Inside an ant-nest chamber, adult workers tend to pupae.Credit: Daniel Kronauer

Mysterious ‘milk’ from ant pupae helps feed colony

For the first time, researchers have observed ants secreting a milk-like fluid that nourishes others in the colony.

The research, published on 30 November (O. Snir et al. Nature https://doi.org/jpb8; 2022), reveals that as pupae — an otherwise inactive developmental stage — ants produce a nutrient-rich fluid that is consumed by both adults and larvae.

Newly hatched larvae depend on this fluid to grow and survive, akin to how mammalian newborns depend on milk. If the ant adults and larvae do not consume the fluid, it builds up and becomes contaminated with fungi, which kill the pupae.

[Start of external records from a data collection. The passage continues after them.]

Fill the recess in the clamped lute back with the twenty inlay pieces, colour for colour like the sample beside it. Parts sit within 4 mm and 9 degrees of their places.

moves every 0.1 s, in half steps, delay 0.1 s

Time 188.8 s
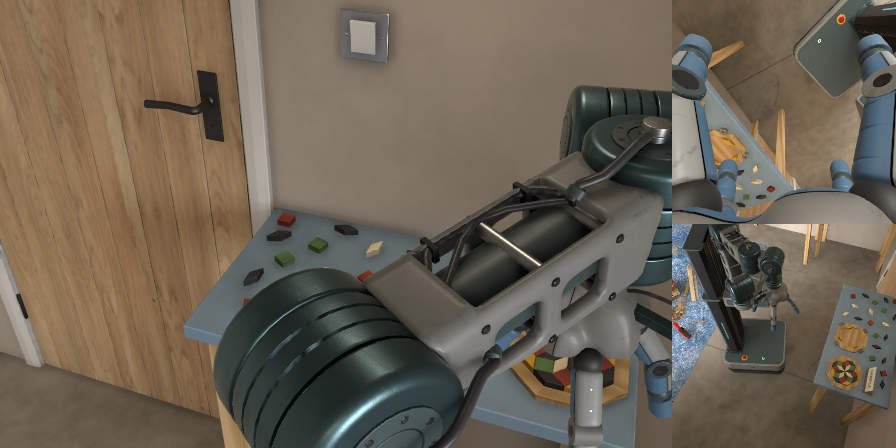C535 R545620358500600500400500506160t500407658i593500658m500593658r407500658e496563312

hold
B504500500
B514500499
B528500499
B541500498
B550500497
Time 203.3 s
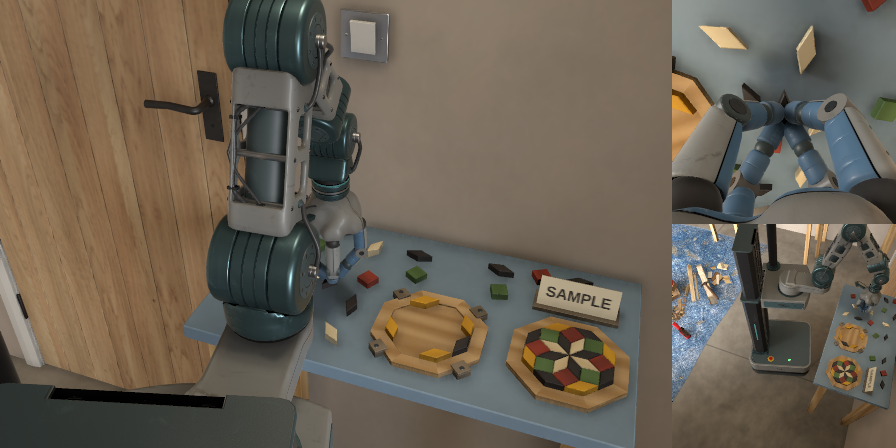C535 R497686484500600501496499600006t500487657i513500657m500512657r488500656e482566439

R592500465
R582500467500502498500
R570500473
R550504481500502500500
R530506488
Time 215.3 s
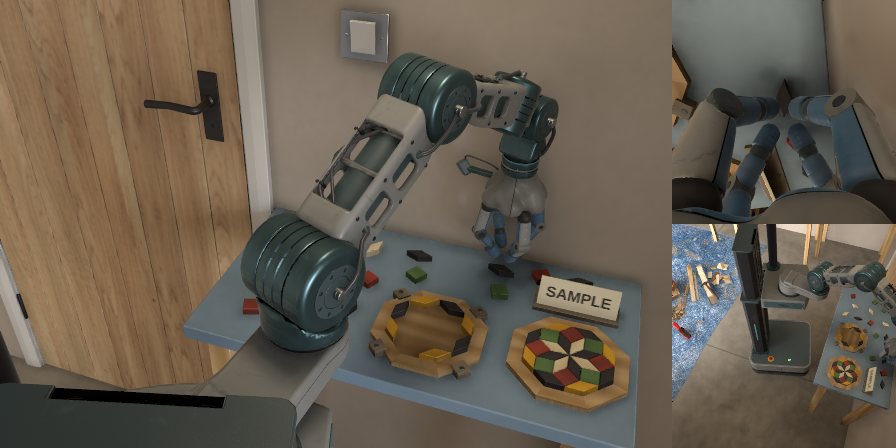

“We identified a mechanism that unites the colony, binding ants across developmental stages — adults, larvae and pupae — into a coherent entity, the superorganism,” says co-author Orli Snir, a biologist at the Rockefeller University in New York City.

“It is really surprising that nobody else noticed this before,” says Patrizia d’Ettorre, an ethologist at Sorbonne Paris North University, France. “The pupae were considered useless [because] they are immobile, they spin a cocoon around them in some species, they don’t eat, they’re just moved around by the [ant] workers, so they [wouldn’t] contribute anything to ant society. But this paper shows that this is not true.”